In that sense the TWF can be a deciding factor.

But we had been discussing a "Confirmed Bearing defect" in the spectra, and at what pk-pk point do we call it for 1800 vs 3600 rpm machines.

Rusty are you saying you primarily look for Asynchronous impacting in TWF?

When you have a confirmed bearing defect in spectra (say BSF), but the TWF has low pk-pk values do you let it ride until the TWF values begin elevating?

And if that is the case, do you set up your alarms primarily on pk-pk twf, then dig deeper when the alarm trips

This is the thing that gives me fits.

If you consider a defect out of the load zone, it may not degrade that quickly.. in fact it could go for years.

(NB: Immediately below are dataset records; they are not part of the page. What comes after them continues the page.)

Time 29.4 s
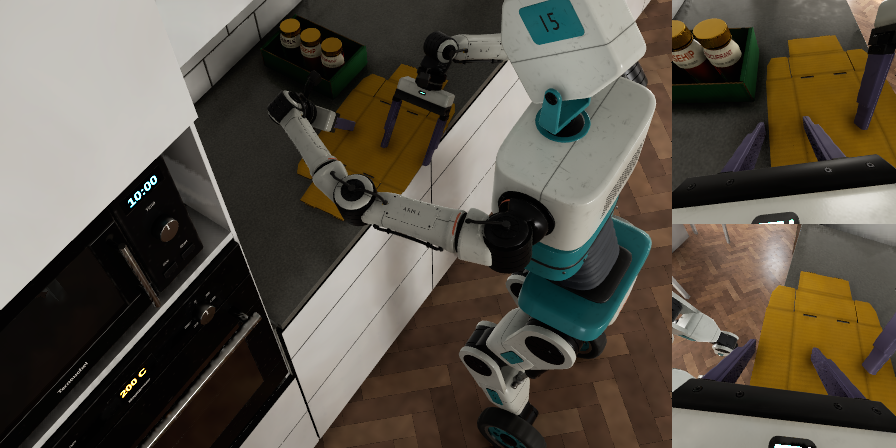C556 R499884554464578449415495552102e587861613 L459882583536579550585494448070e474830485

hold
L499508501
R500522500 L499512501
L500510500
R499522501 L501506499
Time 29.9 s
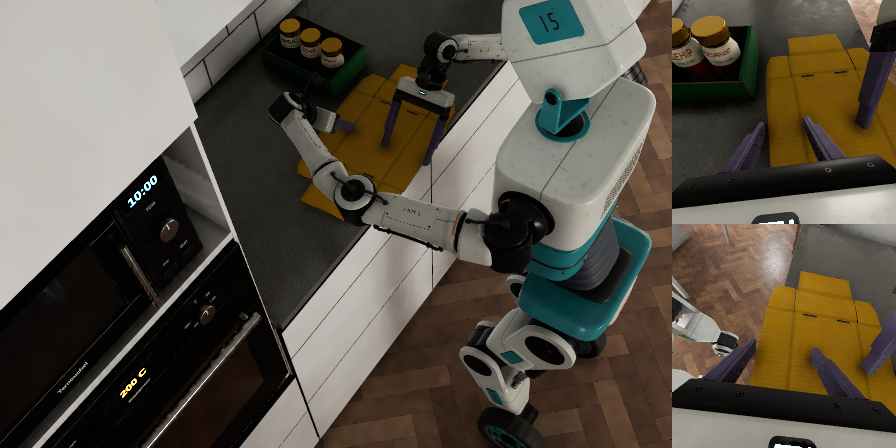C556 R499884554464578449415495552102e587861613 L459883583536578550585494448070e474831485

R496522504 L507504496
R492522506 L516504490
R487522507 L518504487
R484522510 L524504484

The reason I am so interested in this thread is because our program is growing.. up to now I have been able to review each an every spectra and TWF. But soon I will really need to rely on alarms to trigger further investigation, and have the confidence not to look into machines which are within limits.

Pete,

I think the reason Dr. Robinson's first paper said pk-pk waveform was due to RBMWare showing a negative value in the waveform. The waveform is rectified so it is really a 0-peak value. The newer versions do not show a nagative value in the waveform.
Crawdad piles can be hard on lawnmowers and lakes. They tunneled through my dam and I kept losing water. I would dig down through their burrows and refill them but they would just tunnel back through in a few days. I read somewhere to pour a quarter cup of ammonia down each hole and the problem would end, it worked. You might try it in your ditch and yard.

Interesting discussion.
If you were mowing over the crawdad piles, AND your lawn had a roof 1 inch above the top of your head, your would notice a different response too!

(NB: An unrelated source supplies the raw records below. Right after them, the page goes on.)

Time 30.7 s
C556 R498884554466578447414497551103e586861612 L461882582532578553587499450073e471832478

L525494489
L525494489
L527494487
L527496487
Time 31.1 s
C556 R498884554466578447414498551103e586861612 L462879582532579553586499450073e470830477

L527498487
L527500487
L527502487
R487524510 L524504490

Stan - It's amazing how bumpy those piles of dirt can be. Good reason to skip mowing the lawn every other weekend... don't want fatigue failure on my lawnmower. Wife doesn't seem to buy it though.

Jim - now I am really curious. How does CSI recommend you compare your peak/0 value to pk/pk alarm limit? As discussed above there can be up to a factor of 2 difference.

Pete,
Dr. Robinson's paper you refered to was only on PeakVue data. The PeakVue waveform is always a 0-peak value. They have a pk-pk and a max-peak waveform trend parameter, I think either will give you the same value on a PeakVue waveform. When using pk-pk the bottom value will just be 0. The regular acceleration waveform has a pk-pk value.

Thanks Jim. That is still a little confusing to me (so what else is new
;-) ). But since I don't have Peakvue, I'm going to ignore the idiosyncracies of CSI terminology and focus on its applicability to me:

I have an acceleration TWF. I plan to compare the pk/pk value of my time waveform directly to the CSI chart labeled pk/pk. Does that sound correct? (Assuming my sample rate is high enough and sample duration is long enough)

quote:

Originally posted by electricpete:
Another philosphical question/comment.

A crawdad is also called a crawfish... it looks a little bit like a lobster. People in Louisiana might even tell you it tastes like a lobster. Myself, I don't eat stuff that grows in my ditches ;-) (Just kidding you Louisiana guys)

Hey EPETE. I bet those crawfish are doing tricks with all this rain. By the way, lobsters don't even come close to tasting like a big pot of boiled spicy crawfish. Down here we don't eat them out of the ditches, they are grown on "Crawfish Farms", no joke, it's a big business. What we do down here with the piles we don't want in our yard......drop 1 moth ball down the hole........they are history. The dirt really dulls your mower blade fast too, huh?

Hey Don!

I've heard from friends that crawfish are pretty good. I just haven't got the courage myself.

I generally try to ride over everyting in my path when mowing the lawn (crawdad piles, fire-ant-piles, spanish moss, fallen branches, small critter carcasses etc), so I have not gotten very good life on my blades. And being stupid enough to buy a lawnmower from S*ars, I pay twice as much for a blade that lasts half as long. Don't get me started...

Plenty of rain for my day off today. Let's hope Emily doesn't take a northward turn or else we won't be laughing anymore here along the Texas coast!